Heard another entry in NPR's fascinating "America's Shifting Ground" series this evening while cooking up some tasty quesadillas (the key is to cook them in as much butter as possible. and use good tortillas.); I haven't caught all the episodes (and didn't realize until now that the ones I had caught were part of a series), but the ones that I have heard have been fascinating. The series focuses on the intersection of numerous forces -- local zoning boards, evolving technologies, family, sprawl, private corporations -- and, often, how those forces affect the ownership of the land. The study of the ownership of land is particularly fascinating subset of cultural geography (which, if I were forced to choose an academic subject to get a Ph.D in, would probably be my choice), but NPR does a good job of keeping it practical and interesting.

Highway 192, Osceola County, Florida via GoogleMaps
The story I caught tonight was on the conflict between, on one side, residents and business owners along US Highway 192 in Osceola County, Florida (which is quite close to the epicenter of strip-mall-ism) and another set of property owners -- billboard operators. The good citizens of Osceola levied a tax on themselves to pay for infrastructural (sidewalks, bike lanes) and vegetative (trees) improvements to a portion of the highway. This all went well until the billboard operators (in this case, Clear Channel -- is there anything Clear Channel can't ruin?) realized that the trees were blocking motorists' views of their billboards:
""The billboards were there first, and the trees started popping up, and they were done so in a way that they would block the view of the billboard," he [the head of the Orlando division of Clear Channel] says. He argued that by planting the trees where it did, the government was acting unfairly. "It's like, 'Hey, we're going to give you a permit to be in business, but then we're going to take it away after you've already invested all this money.'"Clear Channel and other billboard companies complained that beautification projects on a number of Florida roads threatened their business, so they lobbied the state Legislature for protection.
In 2006, lawmakers drafted a bill to outlaw the planting of trees on the public right-of-way in front of billboards. Each sign would be guaranteed a 500-foot-long view, uninterrupted by a single branch of leaf.
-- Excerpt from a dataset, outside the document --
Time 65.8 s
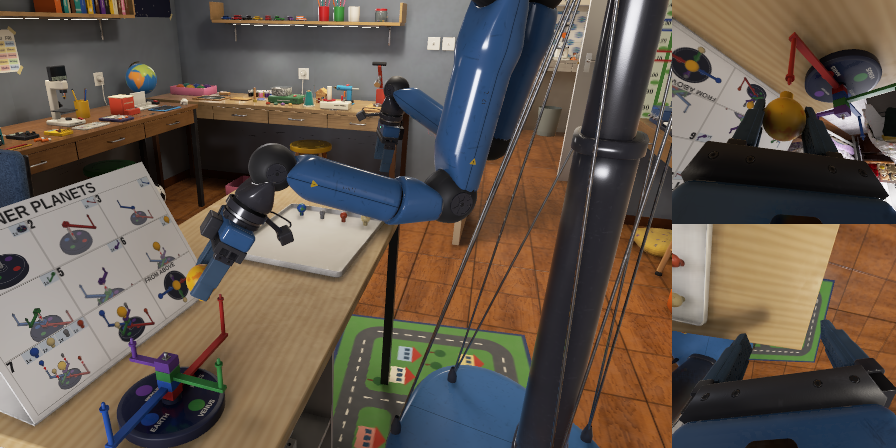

At the time, Randy Johnson was state representative for Osceola County along Highway 192. He supported the bill. "Those billboards are important, they feed lots of families," he testified at a hearing. "This is a tourism corridor. Tourism depends on billboards, not on trees."

The Highway, Pruned (Image from NPR)
A strong public backlash against the bill produced a compromise in which the trees along the sides of the highway were permitted to remain at the expense of the trees in the median -- though the county official carefully watches over the cut trees, keeping them inoffensively small in an act of guerilla gardening:
"Lizasuain thought that was the end of the story, but he's since made a discovery. It turns out the crape myrtles did not die as intended. They are now sprouting through a bed of low-growing shrubs on the highway median.Posted by eatingbark at September 8, 2008 8:57 PMLizasuain is quietly letting the trees live. He keeps them trimmed to a tiny size so no one notices they're there, but to him they serve in silent protest to the billboard law. Should those in power someday change the law back in favor of the trees, the crape myrtles will be ready to emerge and provide a canopy of flowers that, for now, remains illegal."